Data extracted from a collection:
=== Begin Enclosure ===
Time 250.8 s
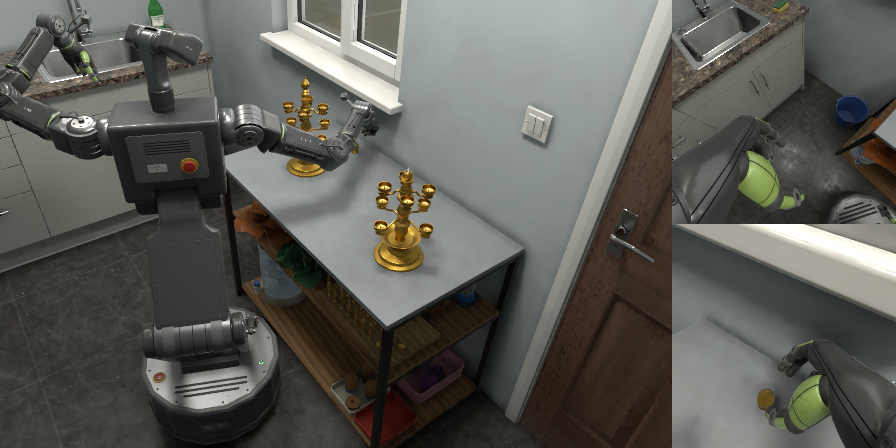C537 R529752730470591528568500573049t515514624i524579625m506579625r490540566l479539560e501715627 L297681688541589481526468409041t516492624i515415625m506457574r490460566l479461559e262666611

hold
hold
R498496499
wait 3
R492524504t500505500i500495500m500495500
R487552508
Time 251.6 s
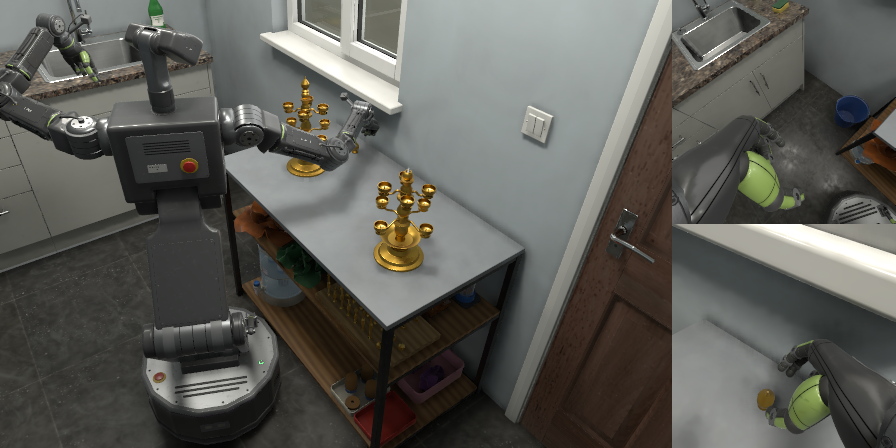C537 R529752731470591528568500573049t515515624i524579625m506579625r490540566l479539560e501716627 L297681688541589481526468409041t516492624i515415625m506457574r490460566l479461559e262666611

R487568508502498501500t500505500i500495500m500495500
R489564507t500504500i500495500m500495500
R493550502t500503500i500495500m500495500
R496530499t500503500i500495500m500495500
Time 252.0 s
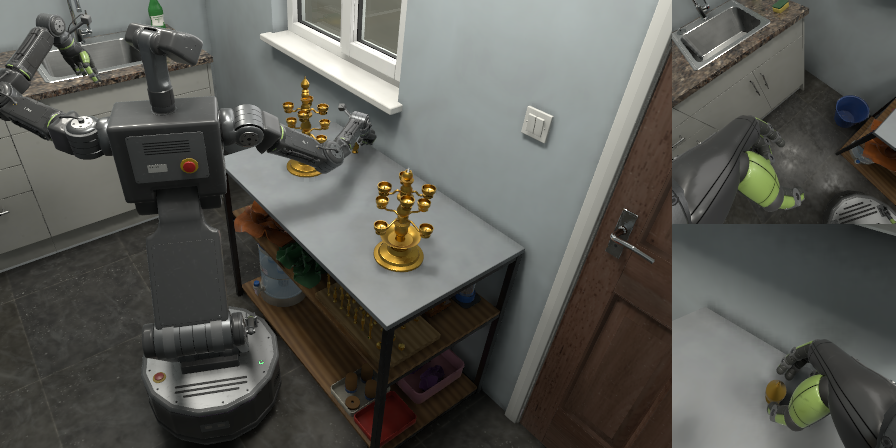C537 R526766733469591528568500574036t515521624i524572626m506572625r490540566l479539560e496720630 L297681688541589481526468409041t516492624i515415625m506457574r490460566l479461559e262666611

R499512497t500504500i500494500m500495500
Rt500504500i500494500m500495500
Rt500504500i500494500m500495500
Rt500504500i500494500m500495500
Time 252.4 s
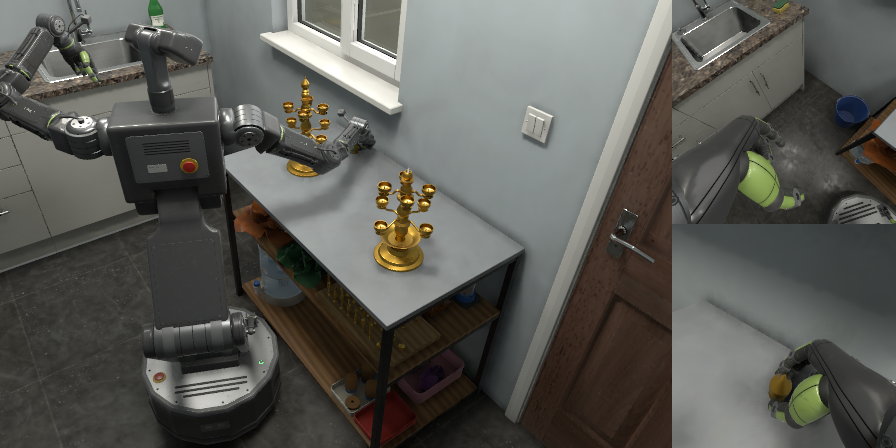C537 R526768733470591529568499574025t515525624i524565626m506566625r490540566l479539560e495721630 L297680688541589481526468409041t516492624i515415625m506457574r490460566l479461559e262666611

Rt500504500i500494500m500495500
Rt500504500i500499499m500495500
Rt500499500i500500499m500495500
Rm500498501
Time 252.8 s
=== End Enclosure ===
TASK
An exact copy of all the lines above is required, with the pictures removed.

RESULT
Time 250.8 s
C537 R529752730470591528568500573049t515514624i524579625m506579625r490540566l479539560e501715627 L297681688541589481526468409041t516492624i515415625m506457574r490460566l479461559e262666611

hold
hold
R498496499
wait 3
R492524504t500505500i500495500m500495500
R487552508
Time 251.6 s
C537 R529752731470591528568500573049t515515624i524579625m506579625r490540566l479539560e501716627 L297681688541589481526468409041t516492624i515415625m506457574r490460566l479461559e262666611

R487568508502498501500t500505500i500495500m500495500
R489564507t500504500i500495500m500495500
R493550502t500503500i500495500m500495500
R496530499t500503500i500495500m500495500
Time 252.0 s
C537 R526766733469591528568500574036t515521624i524572626m506572625r490540566l479539560e496720630 L297681688541589481526468409041t516492624i515415625m506457574r490460566l479461559e262666611

R499512497t500504500i500494500m500495500
Rt500504500i500494500m500495500
Rt500504500i500494500m500495500
Rt500504500i500494500m500495500
Time 252.4 s
C537 R526768733470591529568499574025t515525624i524565626m506566625r490540566l479539560e495721630 L297680688541589481526468409041t516492624i515415625m506457574r490460566l479461559e262666611

Rt500504500i500494500m500495500
Rt500504500i500499499m500495500
Rt500499500i500500499m500495500
Rm500498501
Time 252.8 s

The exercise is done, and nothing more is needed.